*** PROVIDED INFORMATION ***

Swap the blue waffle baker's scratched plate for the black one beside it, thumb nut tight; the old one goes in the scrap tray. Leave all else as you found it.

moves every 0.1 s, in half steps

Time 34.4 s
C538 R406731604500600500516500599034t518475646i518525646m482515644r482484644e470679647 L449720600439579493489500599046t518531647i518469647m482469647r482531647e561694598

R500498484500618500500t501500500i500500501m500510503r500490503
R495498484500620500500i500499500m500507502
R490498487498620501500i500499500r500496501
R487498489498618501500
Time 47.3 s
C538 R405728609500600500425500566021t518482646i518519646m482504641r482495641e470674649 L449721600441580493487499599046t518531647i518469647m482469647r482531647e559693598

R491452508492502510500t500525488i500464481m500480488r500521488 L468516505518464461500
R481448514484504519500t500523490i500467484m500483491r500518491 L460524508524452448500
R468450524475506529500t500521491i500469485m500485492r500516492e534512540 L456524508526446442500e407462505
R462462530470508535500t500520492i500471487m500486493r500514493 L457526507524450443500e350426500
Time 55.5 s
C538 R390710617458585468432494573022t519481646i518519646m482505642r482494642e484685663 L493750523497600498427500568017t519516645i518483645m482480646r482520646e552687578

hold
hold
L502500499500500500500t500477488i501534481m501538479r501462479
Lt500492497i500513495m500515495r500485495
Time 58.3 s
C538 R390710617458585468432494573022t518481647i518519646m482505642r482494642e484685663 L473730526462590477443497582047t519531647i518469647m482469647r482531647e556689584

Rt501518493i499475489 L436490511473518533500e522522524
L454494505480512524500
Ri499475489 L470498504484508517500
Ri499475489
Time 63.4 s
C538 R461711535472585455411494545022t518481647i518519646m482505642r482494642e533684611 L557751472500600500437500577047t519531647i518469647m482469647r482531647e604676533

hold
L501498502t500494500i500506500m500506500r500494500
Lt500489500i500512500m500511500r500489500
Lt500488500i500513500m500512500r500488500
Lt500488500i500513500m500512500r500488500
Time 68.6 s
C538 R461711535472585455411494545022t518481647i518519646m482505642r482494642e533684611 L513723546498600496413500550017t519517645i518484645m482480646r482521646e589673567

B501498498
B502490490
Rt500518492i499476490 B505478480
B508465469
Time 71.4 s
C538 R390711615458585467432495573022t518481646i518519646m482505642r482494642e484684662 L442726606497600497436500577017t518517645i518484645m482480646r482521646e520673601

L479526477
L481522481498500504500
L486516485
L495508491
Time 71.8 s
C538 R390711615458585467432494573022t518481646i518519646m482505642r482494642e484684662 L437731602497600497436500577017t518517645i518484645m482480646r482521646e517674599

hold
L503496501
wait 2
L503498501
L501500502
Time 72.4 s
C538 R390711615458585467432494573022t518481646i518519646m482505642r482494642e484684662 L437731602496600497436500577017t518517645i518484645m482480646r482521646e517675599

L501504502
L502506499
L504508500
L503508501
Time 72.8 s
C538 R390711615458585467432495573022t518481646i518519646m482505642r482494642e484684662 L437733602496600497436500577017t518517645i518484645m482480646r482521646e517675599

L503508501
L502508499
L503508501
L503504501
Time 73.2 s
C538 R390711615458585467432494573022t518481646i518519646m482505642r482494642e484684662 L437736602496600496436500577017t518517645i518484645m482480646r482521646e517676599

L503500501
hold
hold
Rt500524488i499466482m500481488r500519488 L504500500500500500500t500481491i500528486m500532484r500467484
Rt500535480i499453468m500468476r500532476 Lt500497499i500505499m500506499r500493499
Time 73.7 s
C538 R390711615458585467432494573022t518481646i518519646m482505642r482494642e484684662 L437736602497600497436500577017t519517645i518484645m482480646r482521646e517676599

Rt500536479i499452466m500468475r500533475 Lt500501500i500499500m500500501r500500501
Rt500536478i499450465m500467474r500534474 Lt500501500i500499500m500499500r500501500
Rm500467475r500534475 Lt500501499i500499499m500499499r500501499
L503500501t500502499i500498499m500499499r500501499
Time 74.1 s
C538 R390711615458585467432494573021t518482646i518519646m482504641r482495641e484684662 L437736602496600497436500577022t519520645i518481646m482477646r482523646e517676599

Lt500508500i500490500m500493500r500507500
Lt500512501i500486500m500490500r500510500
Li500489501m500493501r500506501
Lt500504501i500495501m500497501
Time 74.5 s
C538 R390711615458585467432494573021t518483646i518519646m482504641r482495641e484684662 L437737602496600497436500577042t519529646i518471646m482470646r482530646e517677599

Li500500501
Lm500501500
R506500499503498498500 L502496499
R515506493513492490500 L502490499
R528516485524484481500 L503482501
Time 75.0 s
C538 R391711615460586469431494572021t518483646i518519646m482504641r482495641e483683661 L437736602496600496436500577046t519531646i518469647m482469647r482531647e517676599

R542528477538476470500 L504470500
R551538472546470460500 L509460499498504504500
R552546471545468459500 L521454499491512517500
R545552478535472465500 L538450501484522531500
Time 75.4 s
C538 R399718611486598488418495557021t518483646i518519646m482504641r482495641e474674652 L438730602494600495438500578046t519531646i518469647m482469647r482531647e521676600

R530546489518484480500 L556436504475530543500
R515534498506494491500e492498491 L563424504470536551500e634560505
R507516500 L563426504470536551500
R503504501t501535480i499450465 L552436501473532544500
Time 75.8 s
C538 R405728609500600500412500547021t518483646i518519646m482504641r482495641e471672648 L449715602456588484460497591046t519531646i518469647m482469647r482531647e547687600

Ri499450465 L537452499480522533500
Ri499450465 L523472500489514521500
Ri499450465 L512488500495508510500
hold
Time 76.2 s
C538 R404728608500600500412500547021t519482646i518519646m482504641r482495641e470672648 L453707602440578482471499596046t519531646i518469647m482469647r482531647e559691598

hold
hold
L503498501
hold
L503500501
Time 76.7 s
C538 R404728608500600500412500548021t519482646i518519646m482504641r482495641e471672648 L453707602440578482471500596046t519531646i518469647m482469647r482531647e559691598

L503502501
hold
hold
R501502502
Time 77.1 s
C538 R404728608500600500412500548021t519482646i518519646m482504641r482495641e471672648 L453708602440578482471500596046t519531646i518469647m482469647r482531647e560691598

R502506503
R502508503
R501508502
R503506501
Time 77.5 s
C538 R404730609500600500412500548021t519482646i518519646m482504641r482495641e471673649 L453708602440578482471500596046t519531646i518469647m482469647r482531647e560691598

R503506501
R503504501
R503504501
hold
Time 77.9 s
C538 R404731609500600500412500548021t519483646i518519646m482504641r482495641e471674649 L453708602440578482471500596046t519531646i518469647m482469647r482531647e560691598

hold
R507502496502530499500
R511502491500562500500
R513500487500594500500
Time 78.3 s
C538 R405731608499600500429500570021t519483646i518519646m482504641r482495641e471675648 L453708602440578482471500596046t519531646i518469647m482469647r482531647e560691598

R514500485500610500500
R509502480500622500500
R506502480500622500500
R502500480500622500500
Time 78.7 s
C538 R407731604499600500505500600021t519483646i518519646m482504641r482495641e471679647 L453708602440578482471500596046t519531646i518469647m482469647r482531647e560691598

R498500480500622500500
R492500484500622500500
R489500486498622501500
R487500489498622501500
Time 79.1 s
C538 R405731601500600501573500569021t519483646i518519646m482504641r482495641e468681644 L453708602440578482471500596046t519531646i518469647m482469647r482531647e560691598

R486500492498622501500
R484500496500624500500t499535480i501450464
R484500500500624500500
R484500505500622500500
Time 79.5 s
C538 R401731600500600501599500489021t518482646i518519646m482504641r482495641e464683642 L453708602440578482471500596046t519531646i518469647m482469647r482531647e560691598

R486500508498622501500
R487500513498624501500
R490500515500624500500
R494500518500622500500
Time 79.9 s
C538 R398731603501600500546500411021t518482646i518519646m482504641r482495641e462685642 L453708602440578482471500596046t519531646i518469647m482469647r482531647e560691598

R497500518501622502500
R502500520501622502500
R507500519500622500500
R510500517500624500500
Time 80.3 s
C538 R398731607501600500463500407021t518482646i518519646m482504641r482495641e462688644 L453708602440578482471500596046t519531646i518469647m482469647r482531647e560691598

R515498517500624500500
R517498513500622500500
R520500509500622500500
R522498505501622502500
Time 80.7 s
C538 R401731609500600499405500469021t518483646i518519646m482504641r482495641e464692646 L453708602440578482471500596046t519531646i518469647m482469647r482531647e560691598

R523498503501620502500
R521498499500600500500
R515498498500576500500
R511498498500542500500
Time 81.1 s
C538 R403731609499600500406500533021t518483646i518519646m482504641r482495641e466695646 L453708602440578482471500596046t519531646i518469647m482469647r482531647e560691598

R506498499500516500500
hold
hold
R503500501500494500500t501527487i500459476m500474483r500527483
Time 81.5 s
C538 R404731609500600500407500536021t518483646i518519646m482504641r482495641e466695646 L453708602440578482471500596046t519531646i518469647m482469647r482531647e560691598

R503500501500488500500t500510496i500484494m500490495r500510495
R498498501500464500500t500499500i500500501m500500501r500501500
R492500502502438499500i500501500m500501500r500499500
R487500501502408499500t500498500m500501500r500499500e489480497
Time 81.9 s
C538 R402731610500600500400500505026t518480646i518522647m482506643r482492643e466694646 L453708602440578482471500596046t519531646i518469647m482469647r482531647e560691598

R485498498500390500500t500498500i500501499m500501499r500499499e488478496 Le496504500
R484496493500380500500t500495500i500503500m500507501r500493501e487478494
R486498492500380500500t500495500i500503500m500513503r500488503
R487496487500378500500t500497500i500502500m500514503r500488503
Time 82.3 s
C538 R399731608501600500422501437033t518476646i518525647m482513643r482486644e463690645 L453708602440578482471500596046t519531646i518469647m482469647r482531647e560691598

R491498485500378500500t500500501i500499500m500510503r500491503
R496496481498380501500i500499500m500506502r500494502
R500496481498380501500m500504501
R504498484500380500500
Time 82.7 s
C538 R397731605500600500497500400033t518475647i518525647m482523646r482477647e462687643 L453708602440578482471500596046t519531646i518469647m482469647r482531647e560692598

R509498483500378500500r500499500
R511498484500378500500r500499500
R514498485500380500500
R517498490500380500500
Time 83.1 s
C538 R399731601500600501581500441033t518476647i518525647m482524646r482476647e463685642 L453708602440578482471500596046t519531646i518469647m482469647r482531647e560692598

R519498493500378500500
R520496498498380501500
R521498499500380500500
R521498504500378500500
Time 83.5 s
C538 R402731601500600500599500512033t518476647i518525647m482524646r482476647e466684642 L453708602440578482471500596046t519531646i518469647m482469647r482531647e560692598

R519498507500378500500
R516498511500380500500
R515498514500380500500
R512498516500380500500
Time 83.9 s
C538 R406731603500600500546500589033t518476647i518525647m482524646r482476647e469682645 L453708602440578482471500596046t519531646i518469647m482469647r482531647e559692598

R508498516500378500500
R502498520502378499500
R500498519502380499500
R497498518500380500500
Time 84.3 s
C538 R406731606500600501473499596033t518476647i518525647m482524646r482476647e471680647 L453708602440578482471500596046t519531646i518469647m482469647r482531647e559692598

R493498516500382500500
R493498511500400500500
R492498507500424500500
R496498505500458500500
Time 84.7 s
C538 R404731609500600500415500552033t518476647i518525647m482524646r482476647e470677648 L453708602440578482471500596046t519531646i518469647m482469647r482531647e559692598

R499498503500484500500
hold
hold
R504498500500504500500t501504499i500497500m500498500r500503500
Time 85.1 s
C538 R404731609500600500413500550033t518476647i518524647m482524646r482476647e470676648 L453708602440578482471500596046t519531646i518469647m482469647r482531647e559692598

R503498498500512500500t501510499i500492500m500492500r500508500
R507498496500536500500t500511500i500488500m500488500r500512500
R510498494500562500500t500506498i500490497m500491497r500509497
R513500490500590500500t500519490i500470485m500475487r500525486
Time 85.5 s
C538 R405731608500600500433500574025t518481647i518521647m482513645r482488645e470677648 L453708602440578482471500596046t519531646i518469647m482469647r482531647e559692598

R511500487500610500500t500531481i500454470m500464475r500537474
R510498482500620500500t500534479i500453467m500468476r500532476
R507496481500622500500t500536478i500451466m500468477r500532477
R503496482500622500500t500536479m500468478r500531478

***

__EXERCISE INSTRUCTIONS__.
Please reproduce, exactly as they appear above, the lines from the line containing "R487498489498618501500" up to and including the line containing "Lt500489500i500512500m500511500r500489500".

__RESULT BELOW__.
R487498489498618501500
Time 47.3 s
C538 R405728609500600500425500566021t518482646i518519646m482504641r482495641e470674649 L449721600441580493487499599046t518531647i518469647m482469647r482531647e559693598

R491452508492502510500t500525488i500464481m500480488r500521488 L468516505518464461500
R481448514484504519500t500523490i500467484m500483491r500518491 L460524508524452448500
R468450524475506529500t500521491i500469485m500485492r500516492e534512540 L456524508526446442500e407462505
R462462530470508535500t500520492i500471487m500486493r500514493 L457526507524450443500e350426500
Time 55.5 s
C538 R390710617458585468432494573022t519481646i518519646m482505642r482494642e484685663 L493750523497600498427500568017t519516645i518483645m482480646r482520646e552687578

hold
hold
L502500499500500500500t500477488i501534481m501538479r501462479
Lt500492497i500513495m500515495r500485495
Time 58.3 s
C538 R390710617458585468432494573022t518481647i518519646m482505642r482494642e484685663 L473730526462590477443497582047t519531647i518469647m482469647r482531647e556689584

Rt501518493i499475489 L436490511473518533500e522522524
L454494505480512524500
Ri499475489 L470498504484508517500
Ri499475489
Time 63.4 s
C538 R461711535472585455411494545022t518481647i518519646m482505642r482494642e533684611 L557751472500600500437500577047t519531647i518469647m482469647r482531647e604676533

hold
L501498502t500494500i500506500m500506500r500494500
Lt500489500i500512500m500511500r500489500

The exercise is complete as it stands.